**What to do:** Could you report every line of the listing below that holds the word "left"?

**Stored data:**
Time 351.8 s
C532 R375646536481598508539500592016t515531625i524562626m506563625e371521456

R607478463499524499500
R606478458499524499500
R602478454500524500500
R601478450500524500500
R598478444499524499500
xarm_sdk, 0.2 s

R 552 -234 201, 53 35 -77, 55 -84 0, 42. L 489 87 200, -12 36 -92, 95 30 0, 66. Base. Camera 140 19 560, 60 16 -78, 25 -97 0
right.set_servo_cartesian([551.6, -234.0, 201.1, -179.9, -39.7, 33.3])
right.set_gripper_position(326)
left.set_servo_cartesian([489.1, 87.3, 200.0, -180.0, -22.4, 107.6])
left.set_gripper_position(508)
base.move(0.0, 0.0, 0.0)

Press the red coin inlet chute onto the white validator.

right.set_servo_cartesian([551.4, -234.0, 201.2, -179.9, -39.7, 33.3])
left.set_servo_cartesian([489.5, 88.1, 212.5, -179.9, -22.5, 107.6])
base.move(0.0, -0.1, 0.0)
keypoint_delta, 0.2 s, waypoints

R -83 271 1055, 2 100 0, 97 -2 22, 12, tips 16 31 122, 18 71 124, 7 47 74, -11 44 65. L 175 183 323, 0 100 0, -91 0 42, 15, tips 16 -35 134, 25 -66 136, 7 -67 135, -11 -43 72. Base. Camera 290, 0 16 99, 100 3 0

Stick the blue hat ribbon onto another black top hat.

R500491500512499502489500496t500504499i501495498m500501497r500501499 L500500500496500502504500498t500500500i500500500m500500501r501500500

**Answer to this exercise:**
left.set_servo_cartesian([489.1, 87.3, 200.0, -180.0, -22.4, 107.6])
left.set_gripper_position(508)
left.set_servo_cartesian([489.5, 88.1, 212.5, -179.9, -22.5, 107.6])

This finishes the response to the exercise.